O que você destacaria do seu trabalho solo, que você jamais conseguiria realizar no Barão?
Rodrigo – Cantar é o principal diferencial, mas acho que o mais importante é que não deixo de curtir ser o baixista do Barão, é uma honra pra mim. Por outro lado, adoro cantar e no Barão já tem um grande cantor, que é o Frejat, então, achei meu jeito de cantar e, principalmente, de entreter as plateias. Fazia isso nos Britos, mas com músicas dos Beatles. Aqui faço com as minhas próprias canções ou com “usucapião” das que gravei nos últimos 30 anos. No meu show canto minha história, seja solo, com Leo Jaime, Miquinhos Amestrados, Kid Abelha, Blitz, Lobão… Sou eu comigo mesmo. E com a presença de dois dos meus amigos e parceiro que representaram cada uma dessas épocas, pré Barão e pós Barão: Kadu Menezes e Fernando Magalhães, com  os quais tenho o power trio Os Lenhadores. A carreira solo também me deu a chance de gravar meus clipes (a música Remédios ganhou clipe com a participação do grande Miéle), fazer projetos com Roberto Menescal, ter cantado com o Ney Matogrosso, Zélia Duncan, Leoni e muitos outros. Essa á a minha realidade nos últimos seis anos.

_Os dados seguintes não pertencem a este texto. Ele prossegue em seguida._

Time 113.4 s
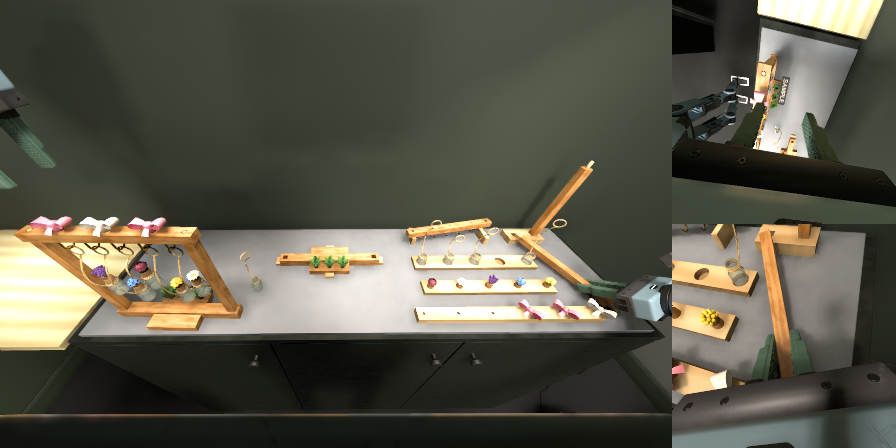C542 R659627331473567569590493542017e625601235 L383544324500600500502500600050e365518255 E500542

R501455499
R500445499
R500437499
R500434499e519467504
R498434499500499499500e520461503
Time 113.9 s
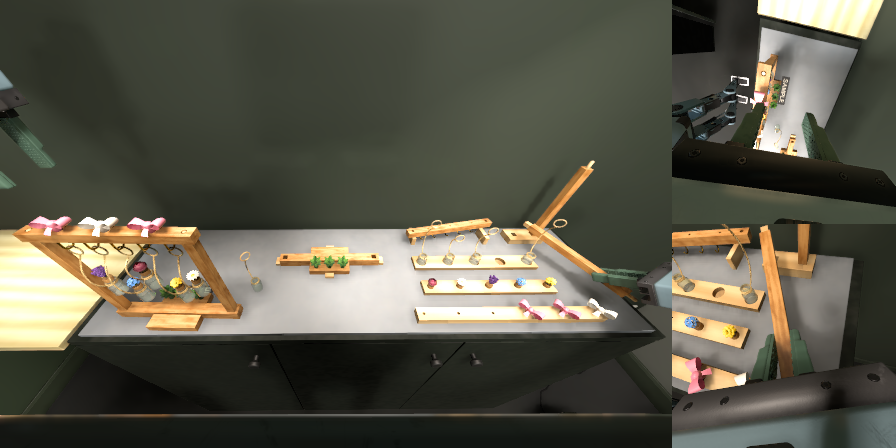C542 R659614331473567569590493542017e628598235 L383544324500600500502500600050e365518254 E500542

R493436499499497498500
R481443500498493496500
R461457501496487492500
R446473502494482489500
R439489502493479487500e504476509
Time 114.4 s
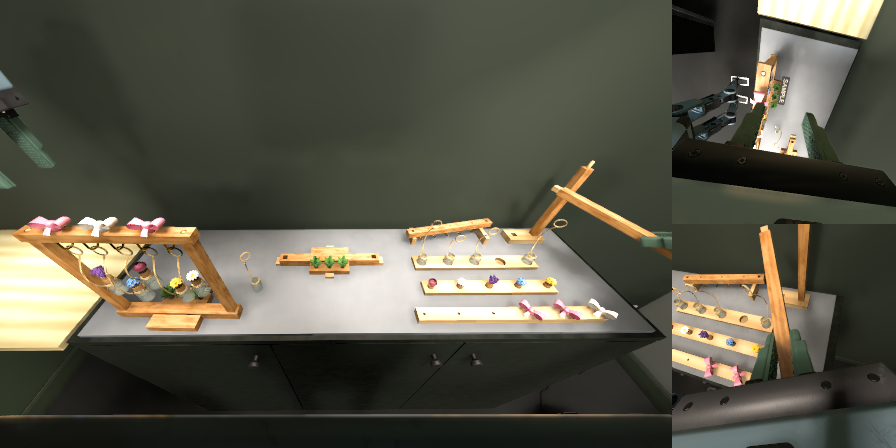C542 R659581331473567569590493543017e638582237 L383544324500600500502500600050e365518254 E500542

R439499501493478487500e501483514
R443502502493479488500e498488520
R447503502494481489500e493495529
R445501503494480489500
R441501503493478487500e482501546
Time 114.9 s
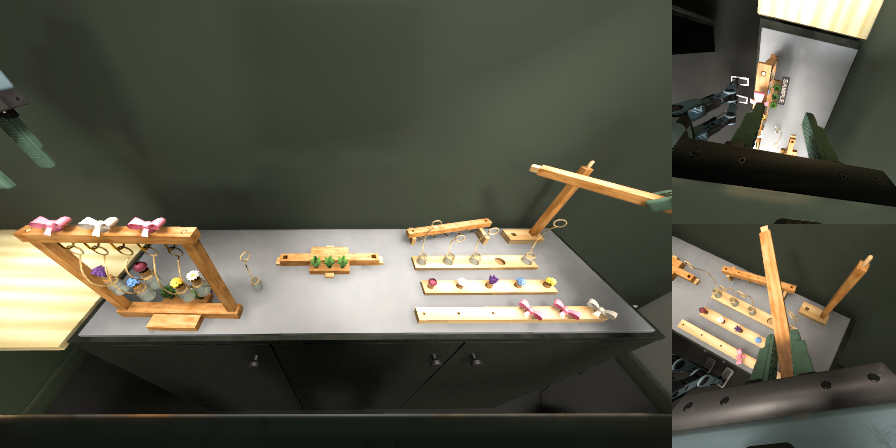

O que te inspira a compor?
Rodrigo – O cotidiano, tudo o que acontece ao meu redor, perto de mim ou dentro da minha cabeça, que não para um segundo. E também a vontade de sempre andar para frente. Conversas com meus filhos, com a minha mulher sempre se desdobram em letras, minha história pessoal também. E não paro de compor, todo dia escrevo letras, componho melodias…

Como está o relacionamento com os outros integrantes do Barão e se há algum plano de reunir o grupo novamente para algum trabalho novo?
Rodrigo – Está ótimo! A turnê dos 30 anos foi maravilhosa e curtimos bastante cada show. Foi curta, mas intensa. Vem um documentário pela frente, mas não há previsão de volta.